There is, but the algorithm that works in all cases would be complex, almost always pays more to use the string to make the concatenation.

So if you’re expecting an instruction or a ready-made function in the language that delivers the result, you don’t have.

The mathematical basis that you should use to build the algorithm is to multiply the first number by 10 to the number of digits of it, in example 10 has 2 digits, so you should multiply by 100, then just add with the second.

In any numerical basis each digit on the left has a higher weight in geometric progression according to its. So whenever you want to put digits to the left you should raise the base (in case 10 since we deal with decimal) to the position of the digit then 1234 + 123 + 12 You sail like this:

1 x 10⁸ + 2 x 10⁷ + 3 x 10⁶ + 4 x 10⁵ + 1 x 10⁴ + 2 x 10³ + 3 x 10² + 1 x 10¹ + 2 x 10⁰

1 x 100,000,000 + 2 x 10,000,000 + 3 x 1,000,000 + 4 x 100,000 + 1 x 10.000 + 2 x 1.000 + 3 x 100 + 1 x 10 + 1 x 2

100.000.000 + 20.000.000 + 3.000.000 + 400.000 + 10.000 + 2.000 + 300 + 10 + 2

123.412.312

Obviously you have to do the reverse process to decompose the number into digits.

If you have any specific programming questions while doing it you can ask a specific question.

For a general solution, see the @Maniero response. If you really need this right, it compensates for a specific function of yours.

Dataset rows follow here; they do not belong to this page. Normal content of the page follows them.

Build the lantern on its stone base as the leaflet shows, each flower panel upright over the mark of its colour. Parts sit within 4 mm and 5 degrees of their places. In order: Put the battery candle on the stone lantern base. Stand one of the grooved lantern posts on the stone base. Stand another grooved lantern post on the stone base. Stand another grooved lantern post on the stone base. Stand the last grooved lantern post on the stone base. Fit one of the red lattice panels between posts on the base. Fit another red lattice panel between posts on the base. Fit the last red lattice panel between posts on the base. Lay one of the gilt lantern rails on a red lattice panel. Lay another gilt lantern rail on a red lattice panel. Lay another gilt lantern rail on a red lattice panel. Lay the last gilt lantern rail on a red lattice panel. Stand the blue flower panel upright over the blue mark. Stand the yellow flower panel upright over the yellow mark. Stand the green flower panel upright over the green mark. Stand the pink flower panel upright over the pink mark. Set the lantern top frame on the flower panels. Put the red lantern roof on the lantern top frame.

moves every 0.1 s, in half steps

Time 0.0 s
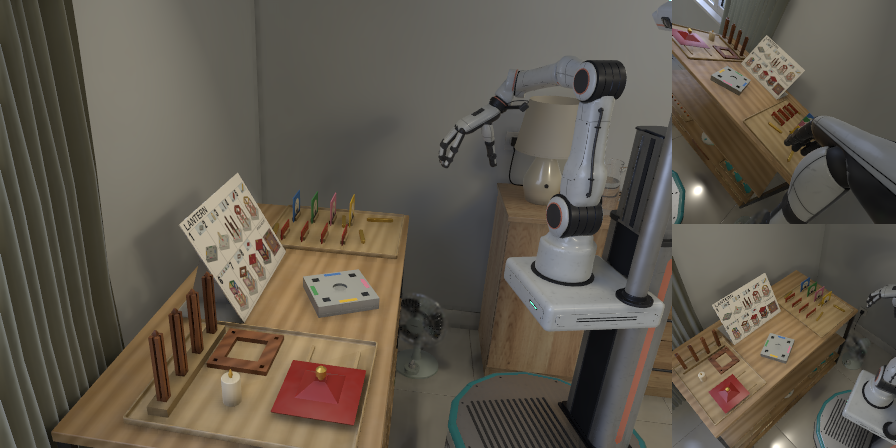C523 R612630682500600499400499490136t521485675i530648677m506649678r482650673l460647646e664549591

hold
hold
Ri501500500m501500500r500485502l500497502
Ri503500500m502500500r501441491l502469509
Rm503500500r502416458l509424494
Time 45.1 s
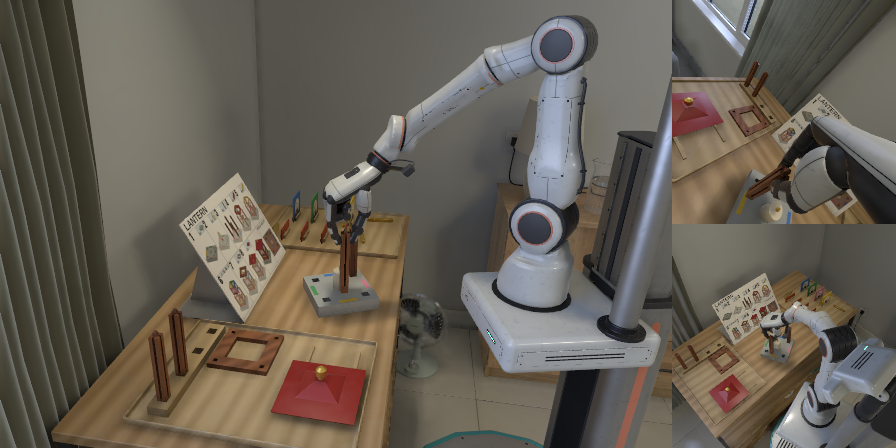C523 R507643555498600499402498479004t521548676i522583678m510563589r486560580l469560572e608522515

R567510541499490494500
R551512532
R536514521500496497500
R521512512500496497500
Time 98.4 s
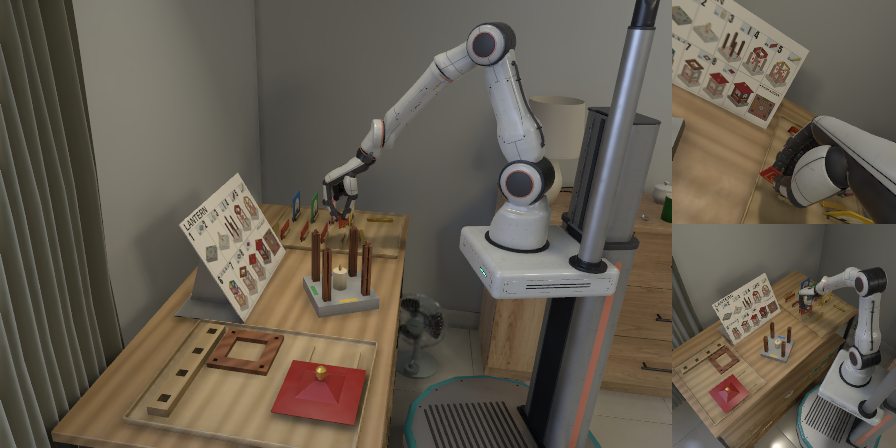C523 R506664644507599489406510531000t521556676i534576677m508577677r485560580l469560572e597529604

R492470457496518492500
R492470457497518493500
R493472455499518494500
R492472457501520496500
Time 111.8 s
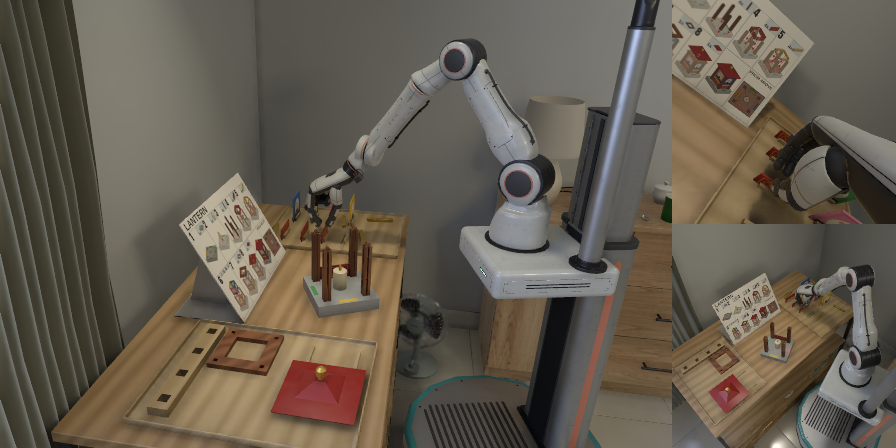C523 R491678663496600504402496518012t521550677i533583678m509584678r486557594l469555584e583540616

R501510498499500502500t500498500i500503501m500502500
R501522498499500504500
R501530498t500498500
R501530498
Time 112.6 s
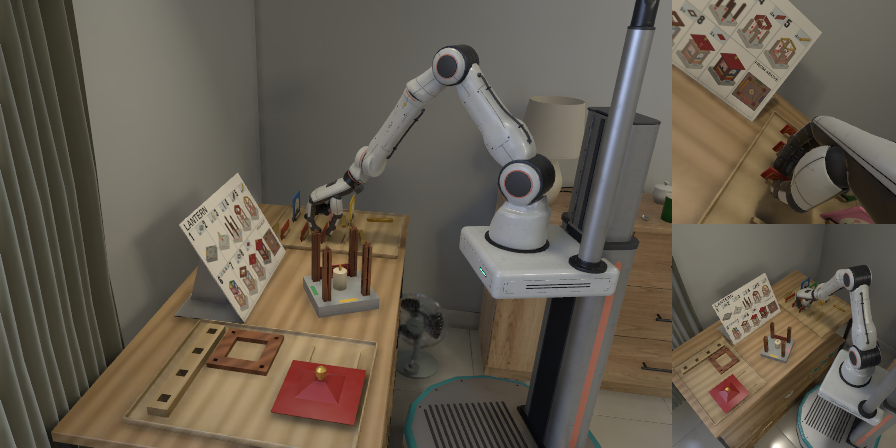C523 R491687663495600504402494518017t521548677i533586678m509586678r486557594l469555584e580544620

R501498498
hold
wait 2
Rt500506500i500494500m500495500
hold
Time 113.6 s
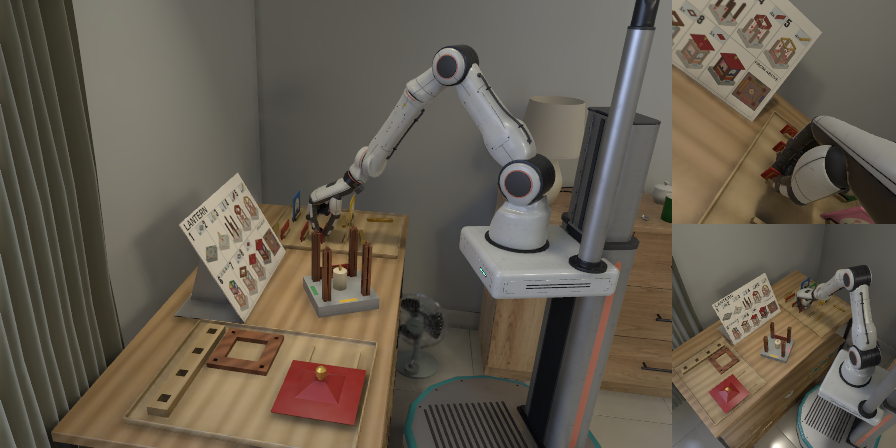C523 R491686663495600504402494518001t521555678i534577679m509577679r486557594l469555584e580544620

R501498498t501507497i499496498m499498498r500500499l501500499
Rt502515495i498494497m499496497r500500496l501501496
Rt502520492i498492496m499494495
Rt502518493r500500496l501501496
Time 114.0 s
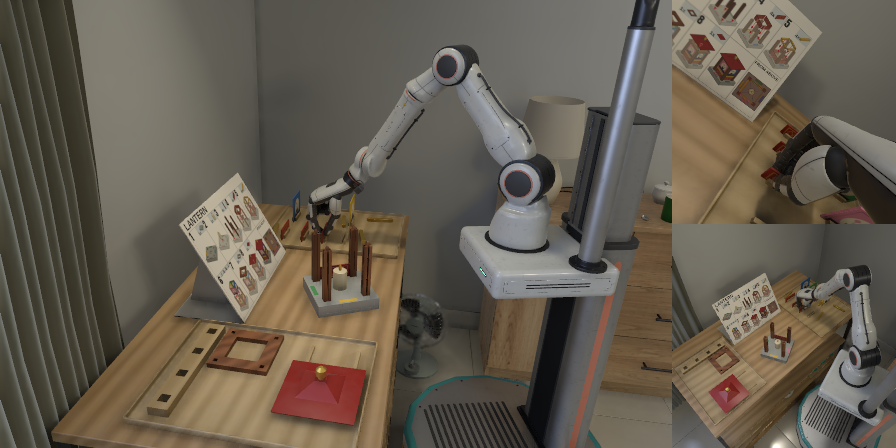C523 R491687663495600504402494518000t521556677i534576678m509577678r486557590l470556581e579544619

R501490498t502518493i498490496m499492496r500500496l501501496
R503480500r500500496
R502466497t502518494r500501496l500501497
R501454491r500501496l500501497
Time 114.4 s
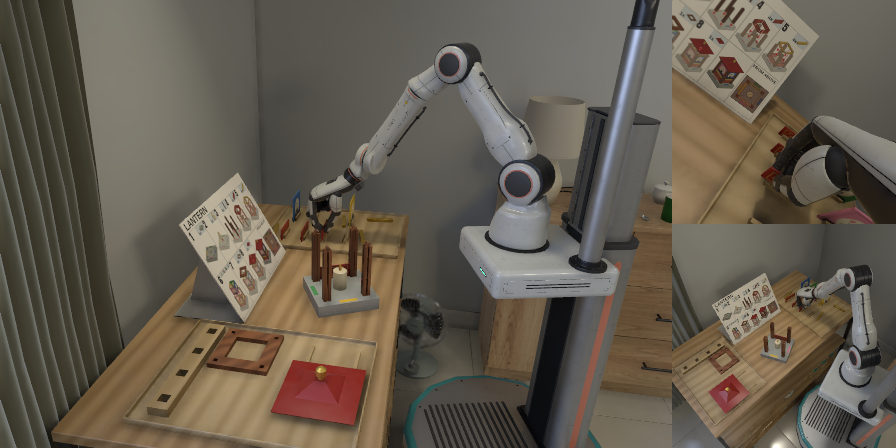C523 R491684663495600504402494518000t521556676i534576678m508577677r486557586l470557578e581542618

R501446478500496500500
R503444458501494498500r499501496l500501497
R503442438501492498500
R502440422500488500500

^{_{for int output, see at the end of the answer}}

Generating a string:

If it’s for something fast, like a debug, or just an output formatting, C has an alternative which is the family of printf and his pair sprintf for storage.

Example

Playing in the stdout:

printf("%02d%02d\n", v1, v2);

See working on IDEONE.

To write to a buffer:

sprintf( destino, "%02d%02d", v1, v2);

Basically these functions receive a string interpolated, and the parameters to interpolate. In our case:

┌──── % marca a posição onde entrará um valor interpolado
│┌─── significa "preencher com zero a esquerda
││┌── indica que o preenchimento deve ter 2 casas
│││┌─ indica que o valor interpolado será tratado como decimal
%02d

Here is more interesting information:

What are the differences between printf, fprintf, sprintf, snprintf, printf_s and fprintf_s?

Generating a int:

If you need numerical values, concatenation is mathematical:

concatenado = valor1 * 100 + valor2;

Or, limiting to two houses discarding overflow:

concatenado = ( valor1 % 100 ) * 100 + ( valor2 % 100 )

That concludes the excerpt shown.